Стук говорил ему: не бойся, это молот жизни стучит в тебя; первый сон стучит в твою теплую кожу; это проблеск сознания напоминает о себе, потому что он помнит тебя, а не ты помнишь его. Не мать-тьма выбрала тебя; ты выбрал ее, ты нашел ее из многих матерей, во многой тьме, и, слепни не слепни, ты однажды прозреешь.

Страх – рост живого, а ты живешь, и ты растешь. Ты увеличиваешься с каждым днем. Ты еще не понимаешь, что ты набираешь силу – за тебя это понимает мать. Ты еще не выбрался из ямы – это твоя пещера, твой земляной храм, и ты в нем молишься лишь слепому, яростному току крови, ударам боли и страха. Ты не хочешь рождаться, тебе хорошо во тьме; но ты родишься когда-то.

И ты так боишься родиться!

Ты боишься рождения, ибо оно для тебя – смерть. Тьма большая, чем та, в которой ты ползешь, плывешь, спишь и бодрствуешь сейчас.

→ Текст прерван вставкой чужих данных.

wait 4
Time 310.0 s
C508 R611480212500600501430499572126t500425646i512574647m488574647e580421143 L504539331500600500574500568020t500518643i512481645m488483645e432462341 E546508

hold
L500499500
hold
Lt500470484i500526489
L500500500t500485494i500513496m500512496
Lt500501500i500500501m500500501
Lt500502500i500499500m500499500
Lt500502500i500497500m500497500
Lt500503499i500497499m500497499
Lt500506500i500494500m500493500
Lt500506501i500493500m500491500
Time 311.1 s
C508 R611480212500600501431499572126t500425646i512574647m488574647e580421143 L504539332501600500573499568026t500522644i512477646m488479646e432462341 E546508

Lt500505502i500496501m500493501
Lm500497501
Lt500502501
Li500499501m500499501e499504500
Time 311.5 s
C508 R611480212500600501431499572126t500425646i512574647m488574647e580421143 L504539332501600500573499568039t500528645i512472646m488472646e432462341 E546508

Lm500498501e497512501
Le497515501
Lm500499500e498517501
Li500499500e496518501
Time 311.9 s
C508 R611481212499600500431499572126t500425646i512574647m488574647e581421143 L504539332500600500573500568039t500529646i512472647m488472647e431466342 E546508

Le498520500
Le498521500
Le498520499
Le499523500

Ты ощущаешь: в яме даже страх хорош. Все можно вытерпеть.

Ты не хочешь вылезать из ямы. Это твой дом.

Ты готов быть всю жизнь слепым: так прекрасно не видеть.


Червь боялся расти, потому что рост, он ясно ощущал это, мог привести его к бесповоротному; к тому, чего не миновать. И это пугало больше всего.

Что значит жить? Жить – каждую минуту и каждую секунду подвергать себя опасности. Близости смерти. Живой, живущий каждый миг стоит над пропастью. Живой боится смерти. Но ведь все не жили когда-то. Нас не было. Так кто же ты такой, маленький слепой червяк?

Он хотел выползти из ямы, потому что рос и рос.

Он хотел навсегда остаться в яме, потому что не хотел расти.

Рождение для него было смертью: он уже жил, и ему казалось, он жил всегда. И всегда был слеп. И всегда копошился на дне теплой земляной, могучей, страшной ямы.

Прогрызть ход. Проточить лаз.

Пролезть туда, где ты еще не был!

Продырявить страх и вылезти с другой его стороны: а что там?

Пронзить собой время, свернувшееся в кольцо: а может, ты первый проложишь путь сразу в другой век, в иное бытие, минуя огромную, длинную, мучительную дорогу тысячелетий, дорогу тысяч жизней? Время – то же пространство. Прогрызи пространство, и ты выйдешь во времени ином. Червь не прост, он может совершить чудо. Пусть он слеп, он видит то, что все, кто жив и зряч, забыли.